Section 2. Heritage scheme
Article 35. Heritage.
1. The Data Protection Agency shall have its own assets, other than that of the State, consisting of the goods, rights and securities that it acquires for consideration or is transferred or donated to it by any person or entity.
2. The goods which the State ascribe to the Agency shall be affected by its service and shall retain the original legal status, and must be used exclusively for the purposes for which they are attached.
Article 36. Procurement and procurement.
1. The Data Protection Agency shall be governed by the provisions of private law with regard to acquisitions and disposal of goods.
2. The assets to be acquired by the Agency shall be integrated into their assets.
3. Contracts concluded by the Agency shall be governed by the provisions of private law, without prejudice to the award of contracts being agreed upon prior to advertising and promotion of competition.
Section 3. Staff scheme
Article 37. Relationship of jobs.
1. The Data Protection Agency shall propose to the competent bodies, through the Ministry of Justice, the employment relationship of the Agency.
2. The employment relationship shall comprise:
(a) Jobs to be carried out by official staff. The holders of the bodies referred to in Article 11.3 shall have the rank of Subdirector-General.
b) Jobs to be carried out by labour personnel, with the expression of the factors that, according to the tasks of each job, determine the impossibility of their performance by official staff.
3. The descriptions of the posts shall expressly indicate the obligation which, in accordance with Articles 10 and 39 of the Organic Law 5/1992 of 29 October, corresponds to the staff in respect of the observance of the confidentiality of the personal data, which the holders of each post are aware of in the performance of their tasks.
Article 38. Remuneration.
The remuneration of the Agency's staff and staff shall be in accordance with the provisions of the annual budget laws.
Article 39. Provision of jobs.
1. The Data Protection Agency shall provide the posts attached to the official staff in accordance with the law of the Civil Service.
2. The positions assigned to the workforce shall be provided by public notice and in accordance with the principles of equality, merit and capacity.

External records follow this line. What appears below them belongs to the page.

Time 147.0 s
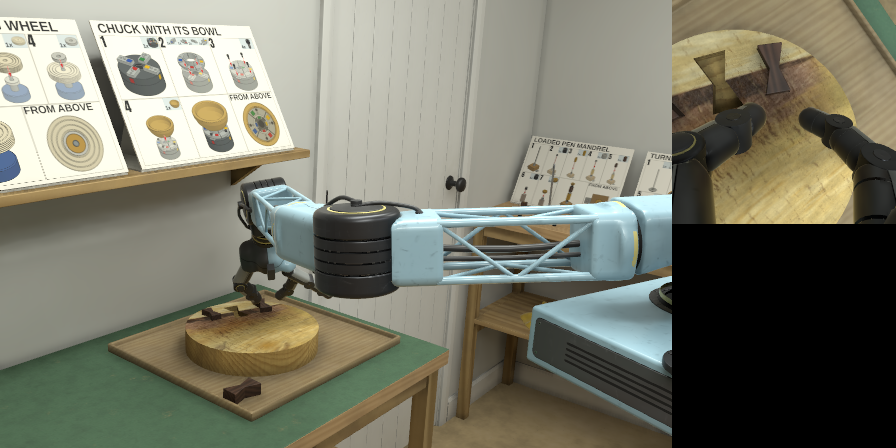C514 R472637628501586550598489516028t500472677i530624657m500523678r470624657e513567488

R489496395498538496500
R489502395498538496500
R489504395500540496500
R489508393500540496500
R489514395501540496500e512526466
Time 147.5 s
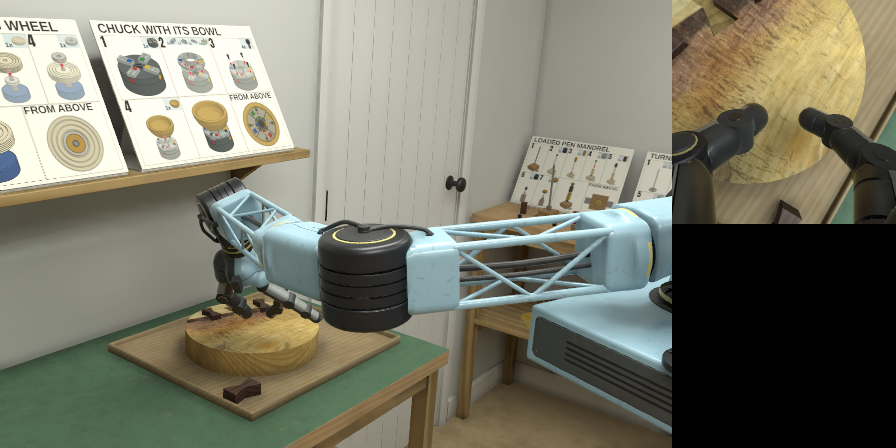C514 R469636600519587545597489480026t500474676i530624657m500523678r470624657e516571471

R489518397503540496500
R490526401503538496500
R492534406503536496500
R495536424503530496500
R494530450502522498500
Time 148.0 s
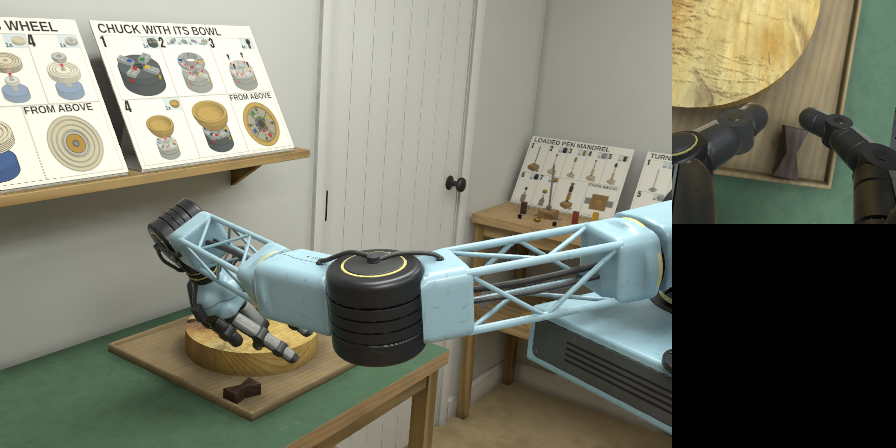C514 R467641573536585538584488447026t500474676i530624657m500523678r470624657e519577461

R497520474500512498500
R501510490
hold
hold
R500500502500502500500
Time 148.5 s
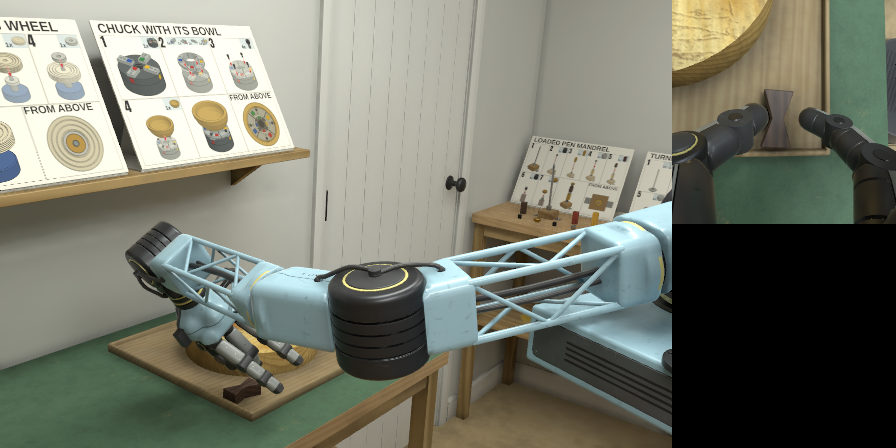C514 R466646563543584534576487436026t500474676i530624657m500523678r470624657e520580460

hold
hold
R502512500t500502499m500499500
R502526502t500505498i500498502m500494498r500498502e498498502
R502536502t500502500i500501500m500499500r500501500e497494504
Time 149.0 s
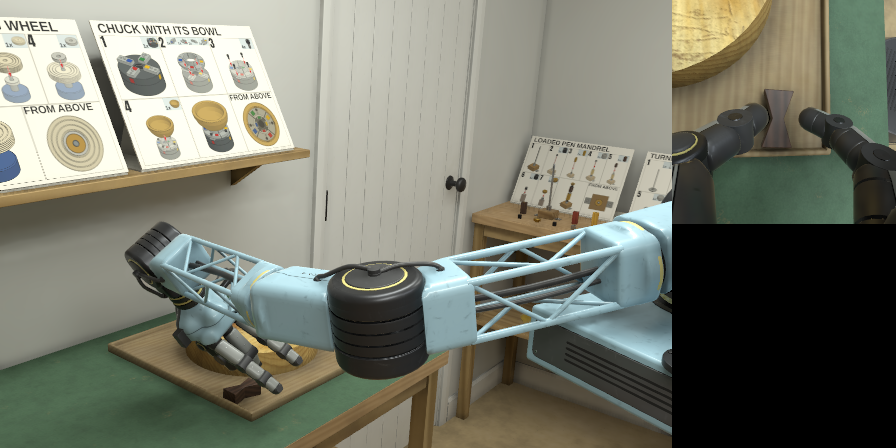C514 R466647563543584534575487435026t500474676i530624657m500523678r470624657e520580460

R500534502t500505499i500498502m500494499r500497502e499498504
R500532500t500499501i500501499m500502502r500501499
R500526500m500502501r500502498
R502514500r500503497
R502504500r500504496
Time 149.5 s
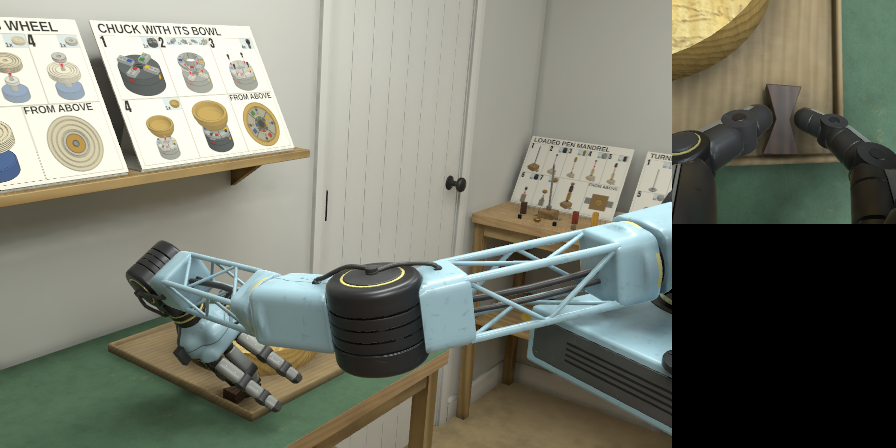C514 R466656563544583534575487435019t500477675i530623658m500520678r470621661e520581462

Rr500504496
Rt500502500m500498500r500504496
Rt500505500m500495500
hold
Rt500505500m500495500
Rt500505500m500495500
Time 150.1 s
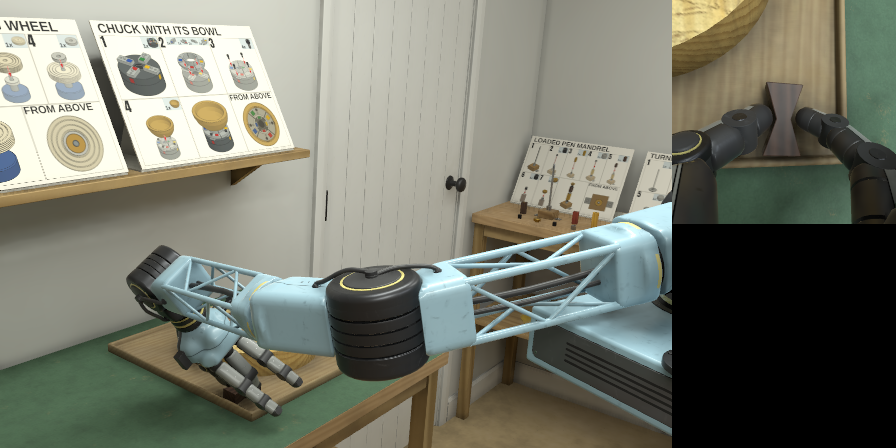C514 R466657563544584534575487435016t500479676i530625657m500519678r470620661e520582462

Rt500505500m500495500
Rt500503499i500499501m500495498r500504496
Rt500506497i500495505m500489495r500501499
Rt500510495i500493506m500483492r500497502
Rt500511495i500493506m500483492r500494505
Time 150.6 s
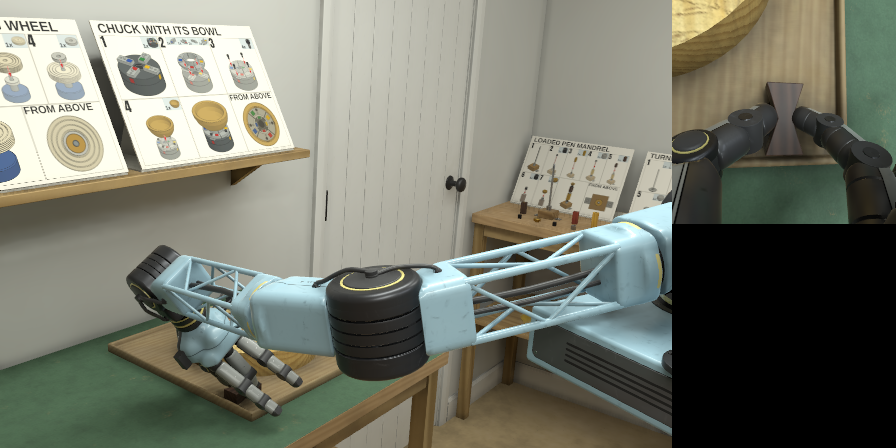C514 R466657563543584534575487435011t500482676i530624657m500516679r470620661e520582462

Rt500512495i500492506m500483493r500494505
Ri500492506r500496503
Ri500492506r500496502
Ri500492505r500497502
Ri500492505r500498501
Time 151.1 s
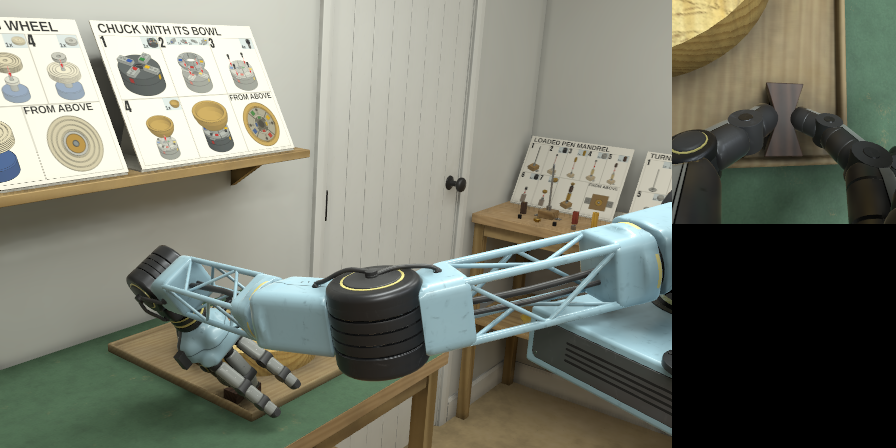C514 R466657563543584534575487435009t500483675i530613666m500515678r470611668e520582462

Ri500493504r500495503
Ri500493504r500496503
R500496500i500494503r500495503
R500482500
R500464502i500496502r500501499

Additional disposition first. Deadline for making the nomination proposals.
Within one month of the entry into force of this Statute, the institutions, bodies, corporations and organizations referred to in Article 19 of this Statute shall communicate the names of the persons to whom the propose for appointment as members of the Advisory Board.

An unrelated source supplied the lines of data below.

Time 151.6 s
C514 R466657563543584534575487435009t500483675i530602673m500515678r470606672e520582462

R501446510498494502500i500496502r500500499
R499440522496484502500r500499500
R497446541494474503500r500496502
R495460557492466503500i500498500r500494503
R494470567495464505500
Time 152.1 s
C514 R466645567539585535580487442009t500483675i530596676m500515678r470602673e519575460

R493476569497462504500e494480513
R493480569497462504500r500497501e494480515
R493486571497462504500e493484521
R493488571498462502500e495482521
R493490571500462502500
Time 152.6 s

Additional provision second. Appointment of the members of the Advisory Board.
After the deadline set out in the first provision, the Government shall appoint without further processing to the members of the Advisory Council that have been proposed and shall appoint the Director of the Agency from among them.
Additional provision third. Files excluded.
1. In the terms and limits laid down in Articles 21.3 and 40 of the Organic Law 5/1992 of 29 October, the automatic files of personal data created or created are excluded from the scope of this Statute. managed by the Autonomous Communities.
2. The files referred to in Article 2 (2) and (3) of the Organic Law 5/1992 of 29 October of 29 October, except as provided for in this last paragraph for files which are not covered by this Regulation, shall also be excluded from the scope of this Statute. serve exclusively for statistical purposes.